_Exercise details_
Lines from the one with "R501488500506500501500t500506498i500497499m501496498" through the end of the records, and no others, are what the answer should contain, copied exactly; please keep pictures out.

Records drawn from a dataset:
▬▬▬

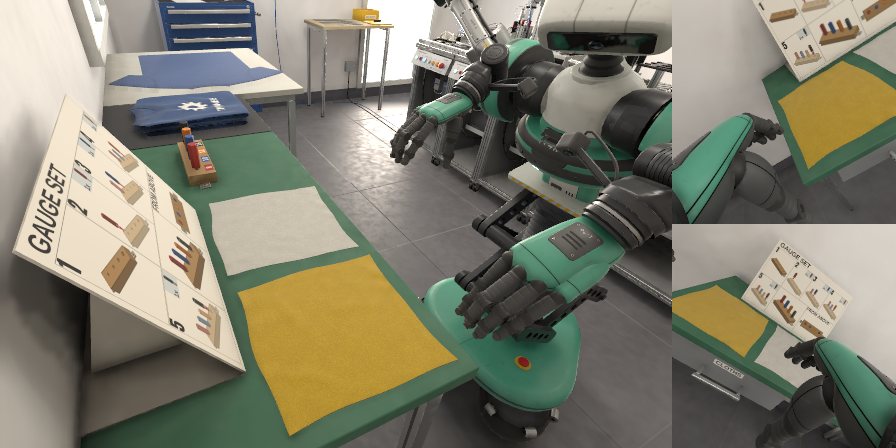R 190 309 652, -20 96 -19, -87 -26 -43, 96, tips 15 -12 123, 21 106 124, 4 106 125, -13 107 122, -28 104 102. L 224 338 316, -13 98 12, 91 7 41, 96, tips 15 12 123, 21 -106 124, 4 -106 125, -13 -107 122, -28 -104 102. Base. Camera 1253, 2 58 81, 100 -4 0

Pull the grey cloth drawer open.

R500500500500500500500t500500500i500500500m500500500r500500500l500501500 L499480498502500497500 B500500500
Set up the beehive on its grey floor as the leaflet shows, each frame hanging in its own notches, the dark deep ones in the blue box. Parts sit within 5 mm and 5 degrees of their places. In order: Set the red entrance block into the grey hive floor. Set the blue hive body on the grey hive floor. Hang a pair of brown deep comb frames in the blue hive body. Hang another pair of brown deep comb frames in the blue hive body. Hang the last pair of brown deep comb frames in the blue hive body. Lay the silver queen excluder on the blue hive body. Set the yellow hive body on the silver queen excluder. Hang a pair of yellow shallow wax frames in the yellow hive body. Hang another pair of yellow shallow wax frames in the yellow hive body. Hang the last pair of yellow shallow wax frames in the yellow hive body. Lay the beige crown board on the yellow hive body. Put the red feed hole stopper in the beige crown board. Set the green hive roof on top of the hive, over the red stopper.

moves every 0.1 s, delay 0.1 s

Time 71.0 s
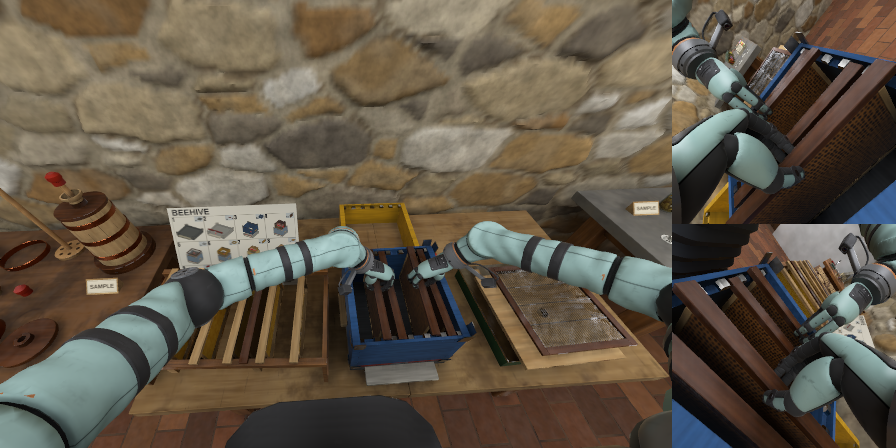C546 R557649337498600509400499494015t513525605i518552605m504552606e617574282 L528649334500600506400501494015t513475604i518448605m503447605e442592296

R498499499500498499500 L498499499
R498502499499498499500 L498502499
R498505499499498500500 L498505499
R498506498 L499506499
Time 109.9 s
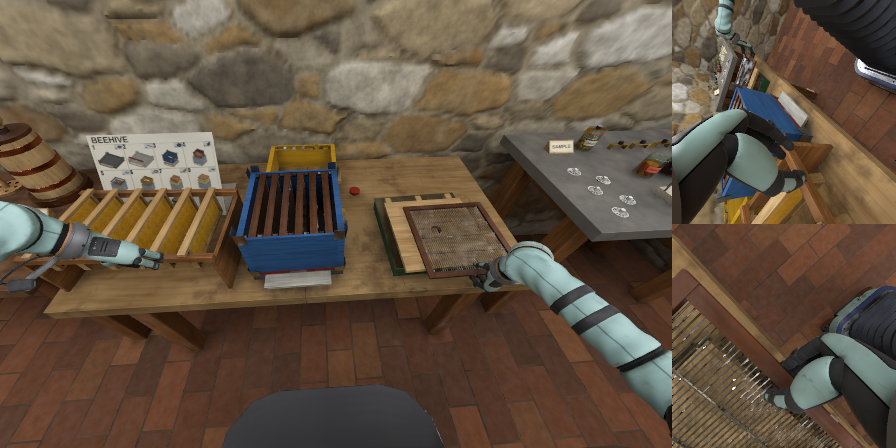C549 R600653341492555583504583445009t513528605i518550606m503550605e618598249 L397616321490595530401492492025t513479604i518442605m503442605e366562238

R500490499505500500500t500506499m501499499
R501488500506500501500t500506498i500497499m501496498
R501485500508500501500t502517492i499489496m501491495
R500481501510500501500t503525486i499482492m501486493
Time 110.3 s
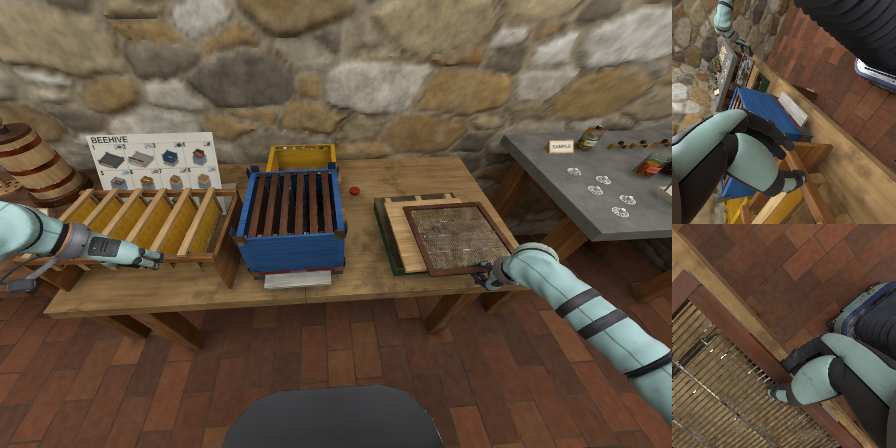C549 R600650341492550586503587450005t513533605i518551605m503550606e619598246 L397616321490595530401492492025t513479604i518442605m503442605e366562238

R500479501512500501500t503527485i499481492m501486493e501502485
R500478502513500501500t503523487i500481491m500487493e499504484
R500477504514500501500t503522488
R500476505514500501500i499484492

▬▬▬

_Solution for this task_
R501488500506500501500t500506498i500497499m501496498
R501485500508500501500t502517492i499489496m501491495
R500481501510500501500t503525486i499482492m501486493
Time 110.3 s
C549 R600650341492550586503587450005t513533605i518551605m503550606e619598246 L397616321490595530401492492025t513479604i518442605m503442605e366562238

R500479501512500501500t503527485i499481492m501486493e501502485
R500478502513500501500t503523487i500481491m500487493e499504484
R500477504514500501500t503522488
R500476505514500501500i499484492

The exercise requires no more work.